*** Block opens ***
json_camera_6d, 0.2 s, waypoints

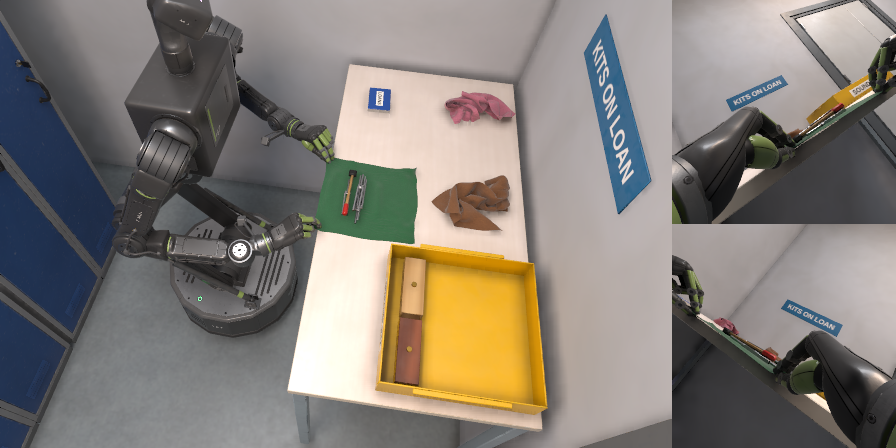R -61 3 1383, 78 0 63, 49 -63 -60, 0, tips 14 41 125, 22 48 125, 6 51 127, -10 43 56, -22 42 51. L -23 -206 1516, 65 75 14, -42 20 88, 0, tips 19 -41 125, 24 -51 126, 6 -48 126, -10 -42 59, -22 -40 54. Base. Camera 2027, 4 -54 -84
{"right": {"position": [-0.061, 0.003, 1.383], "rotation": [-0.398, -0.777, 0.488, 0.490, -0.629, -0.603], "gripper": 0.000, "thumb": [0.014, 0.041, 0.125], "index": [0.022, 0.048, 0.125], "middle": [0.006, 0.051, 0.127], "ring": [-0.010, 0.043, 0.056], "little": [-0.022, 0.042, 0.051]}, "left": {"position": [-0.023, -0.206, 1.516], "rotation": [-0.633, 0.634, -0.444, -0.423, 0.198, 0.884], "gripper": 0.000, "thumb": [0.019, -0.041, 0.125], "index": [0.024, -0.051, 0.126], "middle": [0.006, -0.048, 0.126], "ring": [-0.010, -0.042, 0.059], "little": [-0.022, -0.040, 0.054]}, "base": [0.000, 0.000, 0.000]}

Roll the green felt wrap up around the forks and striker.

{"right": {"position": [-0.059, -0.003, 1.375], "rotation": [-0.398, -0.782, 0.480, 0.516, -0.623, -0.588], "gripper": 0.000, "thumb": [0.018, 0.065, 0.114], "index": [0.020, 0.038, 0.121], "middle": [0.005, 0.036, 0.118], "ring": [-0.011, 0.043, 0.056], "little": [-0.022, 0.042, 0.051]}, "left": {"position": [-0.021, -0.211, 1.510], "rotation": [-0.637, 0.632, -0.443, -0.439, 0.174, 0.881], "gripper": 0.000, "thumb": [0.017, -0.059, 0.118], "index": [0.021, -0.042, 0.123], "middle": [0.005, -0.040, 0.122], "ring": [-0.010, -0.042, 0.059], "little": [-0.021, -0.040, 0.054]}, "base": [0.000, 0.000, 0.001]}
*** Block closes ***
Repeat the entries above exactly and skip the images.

json_camera_6d, 0.2 s, waypoints

R -61 3 1383, 78 0 63, 49 -63 -60, 0, tips 14 41 125, 22 48 125, 6 51 127, -10 43 56, -22 42 51. L -23 -206 1516, 65 75 14, -42 20 88, 0, tips 19 -41 125, 24 -51 126, 6 -48 126, -10 -42 59, -22 -40 54. Base. Camera 2027, 4 -54 -84
{"right": {"position": [-0.061, 0.003, 1.383], "rotation": [-0.398, -0.777, 0.488, 0.490, -0.629, -0.603], "gripper": 0.000, "thumb": [0.014, 0.041, 0.125], "index": [0.022, 0.048, 0.125], "middle": [0.006, 0.051, 0.127], "ring": [-0.010, 0.043, 0.056], "little": [-0.022, 0.042, 0.051]}, "left": {"position": [-0.023, -0.206, 1.516], "rotation": [-0.633, 0.634, -0.444, -0.423, 0.198, 0.884], "gripper": 0.000, "thumb": [0.019, -0.041, 0.125], "index": [0.024, -0.051, 0.126], "middle": [0.006, -0.048, 0.126], "ring": [-0.010, -0.042, 0.059], "little": [-0.022, -0.040, 0.054]}, "base": [0.000, 0.000, 0.000]}

Roll the green felt wrap up around the forks and striker.

{"right": {"position": [-0.059, -0.003, 1.375], "rotation": [-0.398, -0.782, 0.480, 0.516, -0.623, -0.588], "gripper": 0.000, "thumb": [0.018, 0.065, 0.114], "index": [0.020, 0.038, 0.121], "middle": [0.005, 0.036, 0.118], "ring": [-0.011, 0.043, 0.056], "little": [-0.022, 0.042, 0.051]}, "left": {"position": [-0.021, -0.211, 1.510], "rotation": [-0.637, 0.632, -0.443, -0.439, 0.174, 0.881], "gripper": 0.000, "thumb": [0.017, -0.059, 0.118], "index": [0.021, -0.042, 0.123], "middle": [0.005, -0.040, 0.122], "ring": [-0.010, -0.042, 0.059], "little": [-0.021, -0.040, 0.054]}, "base": [0.000, 0.000, 0.001]}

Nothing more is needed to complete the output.